After having such a nightmare of a weekend with pain I decided to help the situation and took a temezapem last night to help ease the nasty heart pain and give me a good nights sleep, which it did and I felt a lot better this morning. My heart felt 100% better than it did on Friday, so as arranged on Saturday by my GP I was getting ready to go to the surgery to collect a form for an xray at 10am. While I was in the shower the surgery rang to say I had an appointment at 11.10 for bloods, so thought just go then. When I checked my phone (some time later) my GP had rang at 10.20 asking where was I? Strange how he never mentioned he'd rang and he'll think strange how I never said anything. I never have my mobile anywhere near me, infact I'm not sure why I really have one.
The antibiotics have kicked in as the pain has been tolerable today, although still a mean headache, but I really shouldn't moan. The problem is I remember these nasty pains from 07 and it worries me, but I am trying to be positive and think it certainly is an infection of sorts. After all it has been lingering for a week and the cold weather doesn't help, every time you breath in cold air it always affects your chest. So my heart, ironbar across my back and headache will be an infection, I can't bear to think of it as being anything else.
The problem with mesothelioma is it can be extremely painful and as it grows the pains get worse and trying to find the right painkiller is just as hard as trying to buy the 'latest most have which is out of stock' and its been promised as a gift! I did try severdol yesterday but that didn't help either, but the heart pain seems more severe in the morning, eases off as I move around and is back by 4 on an afternoon. I just can't bear the thought of if this is the meso how will I cope, I have become a wimp where pain is concerned, I use to be able to withstand it, after all I laid patio's and paths with full on pleurisy without knowing it, now I just can't deal with it.

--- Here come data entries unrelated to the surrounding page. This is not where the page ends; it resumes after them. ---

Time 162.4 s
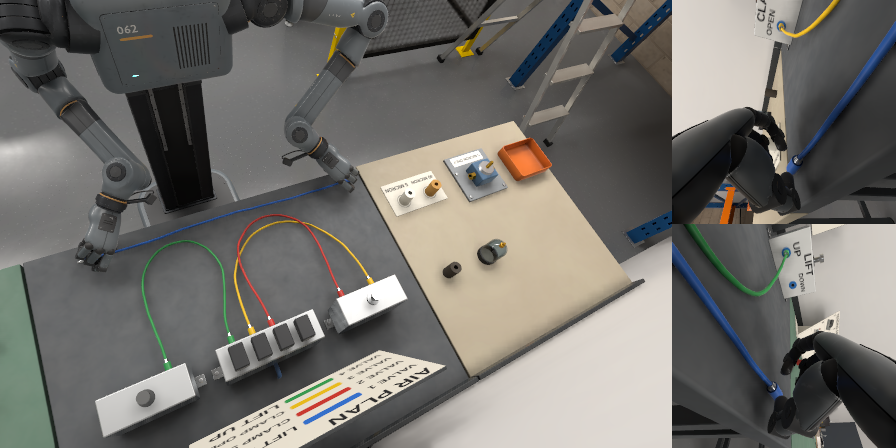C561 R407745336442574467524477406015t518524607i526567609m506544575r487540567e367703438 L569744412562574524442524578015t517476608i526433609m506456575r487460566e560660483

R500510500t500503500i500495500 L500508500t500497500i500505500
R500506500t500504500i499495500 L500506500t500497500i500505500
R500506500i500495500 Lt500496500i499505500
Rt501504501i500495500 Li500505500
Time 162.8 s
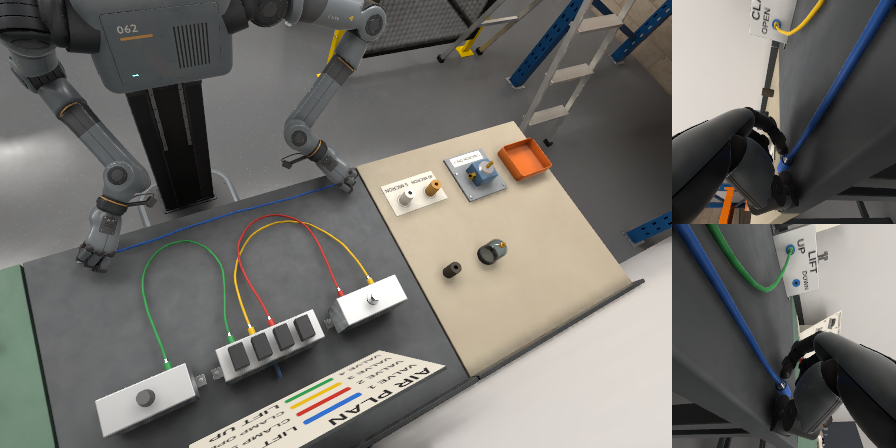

I envy those who suffer no pain with this cancer, I can't understand why I have been so unlucky, I remember being told once that opening someone's chest can bring on a whole load of pain problems on their own, having someone do that twice obviously must cause 2 lots of the same problem. Am I feeling sorry for myself, yes, I should know better but I am worrying about the future and how on earth I will deal with more pain as this mesothelioma progresses through my chest. It's no fun when your heart feels heavy and you have an ironball in their, together with feeling like your insides are carrying a iron bar across your back. Also I feel like I'm being lazy, I haven't cooked for a week, I can't bear the kitchen it feels like an ice box, so hubby is cooking on his own, he's making me a hot water bottle for bedtime, and on a morning lighting a fire in the office so its nice and warm. I wonder where he gets all the energy from and would I be doing the same if the boot was on the other foot? I know I would but I feel guilty non the less because he is taking care of me. In some ways I think it is easier when its the man who is ill rather than the woman.
I know I will not be allowed to go to work tomorrow, part of me is thankful the other not, my workload is filling up plus there are so many decisions to be made on the housing side. I honestly don't know how my brother does it, he isn't well yet seems to cope much better than I. Maybe men are the stronger sex after all.
Time to face the ice box, maybe I should make dinner tonight.